Can a 'flawless' live vector vaccine strain be engineered?

作者信息

Galen J E, Levine M M

机构信息

Center for Vaccine Development, University of Maryland School of Medicine, 685 W. Baltimore St, Baltimore, MD 21201, USA.

出版信息

Trends Microbiol. 2001 Aug;9(8):372-6. doi: 10.1016/s0966-842x(01)02096-0.

Abstract

The efficiency of any live bacterial vector vaccine hinges on its ability to present sufficient foreign antigen to the human immune system to initiate the desired protective immune response(s). However, synthesis of sufficient levels of heterologous antigen can result in an increase in metabolic burden with an accompanying decrease in the fitness of the live vector, which can ultimately lower desired immune responses to both live vector and heterologous antigen.

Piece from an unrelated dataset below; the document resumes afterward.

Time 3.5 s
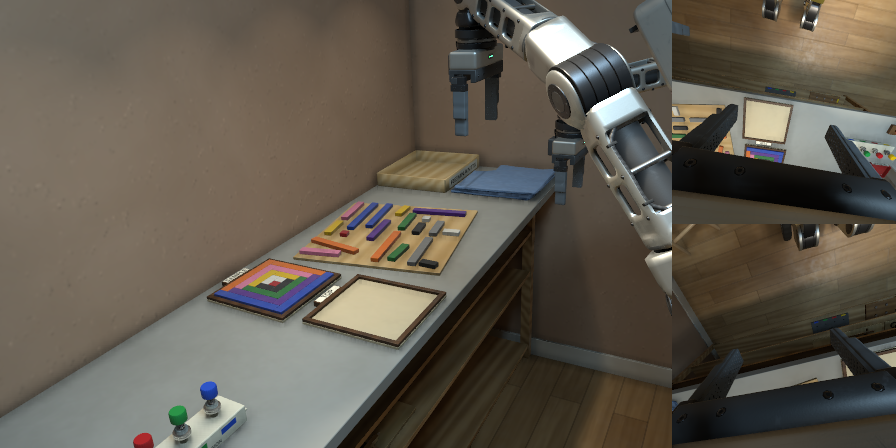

Here, we explore the underlying mechanisms of metabolic load and propose ways of minimizing such burdens to enhance the fitness and immunogenicity of Salmonella-based live vector vaccines.

摘要

任何活细菌载体疫苗的效率都取决于其向人类免疫系统呈递足够的外源抗原以引发所需保护性免疫反应的能力。然而,合成足够水平的异源抗原会导致代谢负担增加,同时活载体的适应性下降,这最终可能降低对活载体和异源抗原的预期免疫反应。在此,我们探讨代谢负荷的潜在机制,并提出将此类负担降至最低的方法,以提高基于沙门氏菌的活载体疫苗的适应性和免疫原性。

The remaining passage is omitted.